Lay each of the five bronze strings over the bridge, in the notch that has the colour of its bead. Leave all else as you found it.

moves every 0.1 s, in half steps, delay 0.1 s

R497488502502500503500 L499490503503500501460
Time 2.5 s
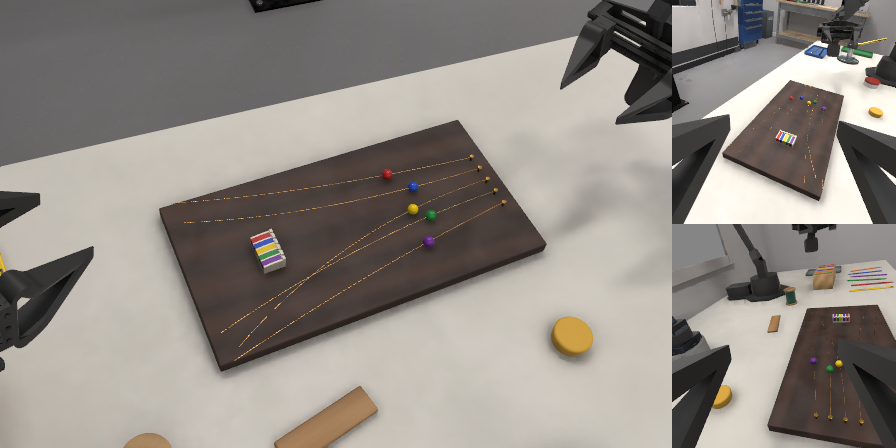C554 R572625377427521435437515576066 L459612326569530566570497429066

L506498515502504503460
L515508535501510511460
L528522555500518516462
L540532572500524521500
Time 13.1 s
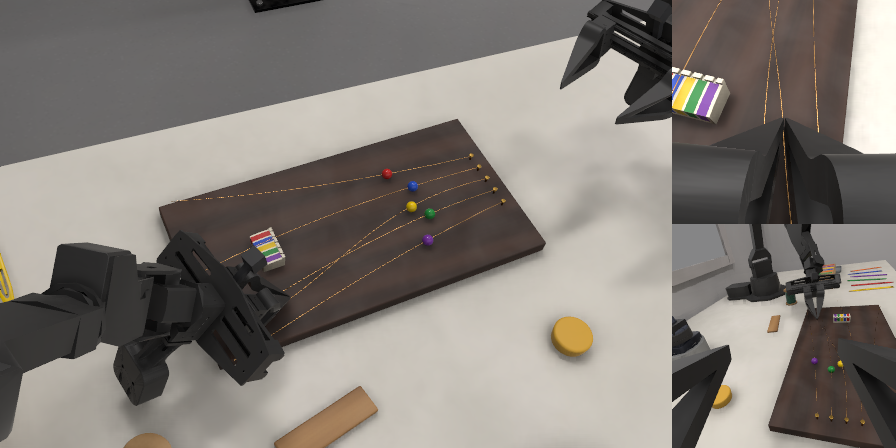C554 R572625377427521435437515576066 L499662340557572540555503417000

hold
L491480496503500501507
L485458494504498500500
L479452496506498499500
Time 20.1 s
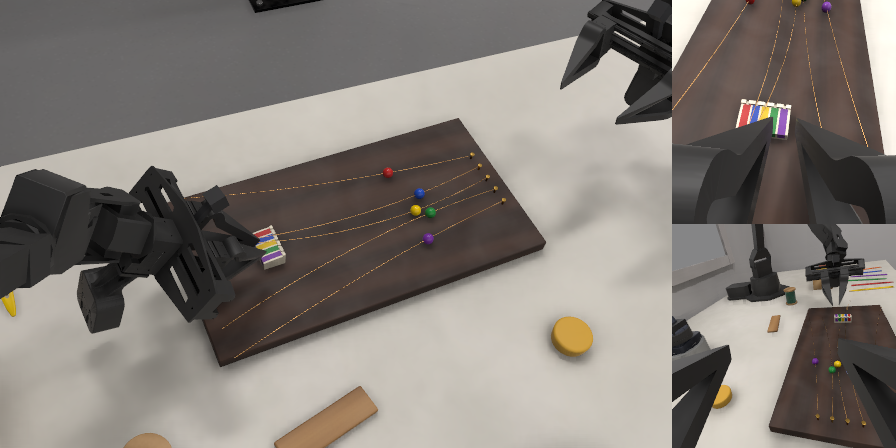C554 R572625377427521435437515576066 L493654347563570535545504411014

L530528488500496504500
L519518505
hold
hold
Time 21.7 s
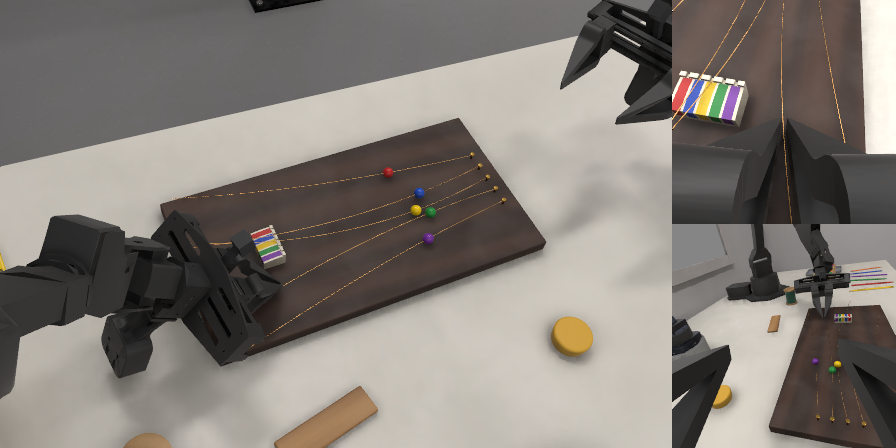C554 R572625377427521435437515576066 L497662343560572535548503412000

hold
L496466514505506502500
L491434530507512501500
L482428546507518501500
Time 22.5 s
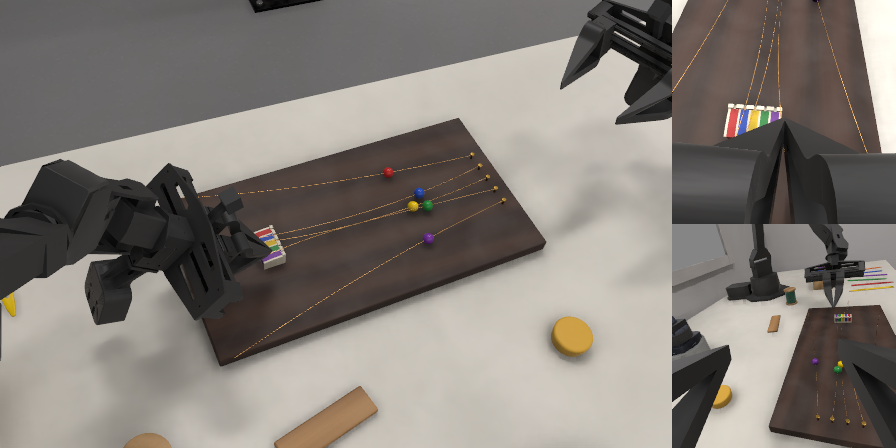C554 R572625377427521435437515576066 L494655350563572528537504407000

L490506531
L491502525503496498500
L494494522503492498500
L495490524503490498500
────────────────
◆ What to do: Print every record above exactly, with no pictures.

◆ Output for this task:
Lay each of the five bronze strings over the bridge, in the notch that has the colour of its bead. Leave all else as you found it.

moves every 0.1 s, in half steps, delay 0.1 s

R497488502502500503500 L499490503503500501460
Time 2.5 s
C554 R572625377427521435437515576066 L459612326569530566570497429066

L506498515502504503460
L515508535501510511460
L528522555500518516462
L540532572500524521500
Time 13.1 s
C554 R572625377427521435437515576066 L499662340557572540555503417000

hold
L491480496503500501507
L485458494504498500500
L479452496506498499500
Time 20.1 s
C554 R572625377427521435437515576066 L493654347563570535545504411014

L530528488500496504500
L519518505
hold
hold
Time 21.7 s
C554 R572625377427521435437515576066 L497662343560572535548503412000

hold
L496466514505506502500
L491434530507512501500
L482428546507518501500
Time 22.5 s
C554 R572625377427521435437515576066 L494655350563572528537504407000

L490506531
L491502525503496498500
L494494522503492498500
L495490524503490498500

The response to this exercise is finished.